Informacje dodatkowe:

akwarium 160 l; tygodniowa produkcja NO3 na poziomie 50 (z czego 40 to z kranu); wąż do denitratora 50m o średnicy 12 mm


dziękuję za pomoc

Bartek

Opublikowano

1.rozumiem że zaciskiem tym chcesz regulować wielkość przepływi, a jesli tak to ma być tak zaciśnięty abyś otrzymał potrzebny przepływ więc będziesz go zaciskał róznie, imho lepiej jednak zainstalować na wejściu bardziej precyzyjny zawór.

2. pion czy poziom to praktycznie bez różnicy

3. to nie jest takie proste, poczytaj tu : http://www.klub-malawi.pl/artykuly_klub ... owego.html jest to art na klubowym serwisie, coprawdą dotyczy deni innej konstrukcji ale zasady odpalania i utrzymania sa takie same jak w wężowym

poczytaj jeszcze tu tez jest opis wykonania i uruchamiania deni i to wersji wężowej : http://www.triamond.prv.pl/

  • 3 miesiące temu...
Opublikowano
3. to nie jest takie proste, poczytaj tu : http://www.klub-malawi.pl/artykuly_klub ... owego.html

Własnie tu doczytałem ,ze :

"Nawet wzorowo działający denitryfikator absolutnie nie zwalnia akwarysty z obowiązku możliwie częstej podmiany części wody;. Regularne częściowe podmiany wody są najważniejsze, a zastosowanie denitratora pozwoli wam jedynie poprawić warunki życia waszych pupili i co najwyżej zmniejszyć częstotliwość podmian. "


No i pytanie - w jakim celu w takim razie bedziemy dokonywali nadal podmiany wody , i co oznacza przy sprawnie dziłajacy denitryfikatorze pojęcie "mozliwie czestej podmiany wody" .

Założmy , ze ja podmieniam wode co dwa tygodnie w ilości ok 150l co daje mi dokładnie 28% wody która wlałem do zbiornika (netto).

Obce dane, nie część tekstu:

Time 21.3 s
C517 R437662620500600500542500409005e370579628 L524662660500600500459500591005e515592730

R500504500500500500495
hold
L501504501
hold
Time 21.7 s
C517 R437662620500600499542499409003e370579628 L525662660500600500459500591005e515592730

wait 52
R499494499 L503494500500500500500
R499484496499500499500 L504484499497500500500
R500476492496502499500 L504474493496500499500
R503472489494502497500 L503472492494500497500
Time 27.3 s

Mozna ten okres wydłuzyc czy to juz jest ta granica "mozliwie czestej podmiany wody" ? :)

Opublikowano

DEni pozbywa nam sie tylko NO3. A pamiętaj że no nie jedyne świństwo w wodzie. Tak czy siak musisz odmulić dno, wyczyścić gąbki i podmienić wode. Deni poprostu zmniejsza jeden parametr.

Opublikowano

Nie mówię, żeby nie robić podmian, ale jeśli w kranie jest 40, to co tydzień czy dwa, w zależności od podmian, będziesz serwował rybom niezły skok No3 :roll: Deni coś tam zbije, a tu hop, 25% wody z akwa z nową ilością No3.

Opublikowano
DEni pozbywa nam sie tylko NO3. A pamiętaj że no nie jedyne świństwo w wodzie. Tak czy siak musisz odmulić dno, wyczyścić gąbki i podmienić wode. Deni poprostu zmniejsza jeden parametr.

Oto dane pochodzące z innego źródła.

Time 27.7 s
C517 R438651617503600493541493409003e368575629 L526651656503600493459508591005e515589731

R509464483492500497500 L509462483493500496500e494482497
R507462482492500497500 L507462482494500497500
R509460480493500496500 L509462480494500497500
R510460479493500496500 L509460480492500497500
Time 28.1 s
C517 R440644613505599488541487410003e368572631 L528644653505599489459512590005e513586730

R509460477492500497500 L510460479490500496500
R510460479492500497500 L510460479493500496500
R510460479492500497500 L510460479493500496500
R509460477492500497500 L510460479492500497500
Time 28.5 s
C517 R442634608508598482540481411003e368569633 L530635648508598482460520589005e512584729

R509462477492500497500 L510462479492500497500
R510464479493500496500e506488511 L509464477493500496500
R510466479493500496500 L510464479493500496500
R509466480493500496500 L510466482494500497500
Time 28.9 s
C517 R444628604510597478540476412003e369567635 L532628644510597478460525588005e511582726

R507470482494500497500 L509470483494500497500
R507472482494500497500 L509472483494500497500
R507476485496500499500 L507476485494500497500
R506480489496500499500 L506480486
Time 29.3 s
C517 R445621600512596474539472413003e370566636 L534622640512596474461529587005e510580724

Ale czy przez to moge podmiany robic raz na miesiac ?

Zakladam , ze mechaniki dalej czyszcze co 2 tyg i odmulam dno dolewajac ubytek ( wiec w miesiącu byla by raz podmiana ok 10% , raz 28% ) .

Ale jak się tak zastanowic to pelna podmiana wyjdzie mi 10 minut dłuzej , może 15 wiec w sumie teleexpress moge sobie odpuścic :D

Opublikowano

Co by nie zamontować w akwarium to i tak najskuteczniejszą „metodą filtracji” pozostanie podmiana wody. Azotany - azotanami ale jest jeszcze mnóstwo innych parametrów, poza tym woda wodociągowa jest bardzo dobrze napowietrzona no i wypada od czasu do czasu wzbogacić wodę w pierwiastki śladowe, mikroelementy jak i witaminy.

Opublikowano

podepne sie do tematu, bo planuje budowe denitratora, w kranie ma NO3 = 30 mg/l wiec w ciagu tygodnia podskakuje mi do 50mg/l zaczalem podmieniac wode co 4 dni, ale to tez niewiele daje. Podjalem decyzje o buowie "oczyszczalni" i w zwiazku z tym mam kilka pytan.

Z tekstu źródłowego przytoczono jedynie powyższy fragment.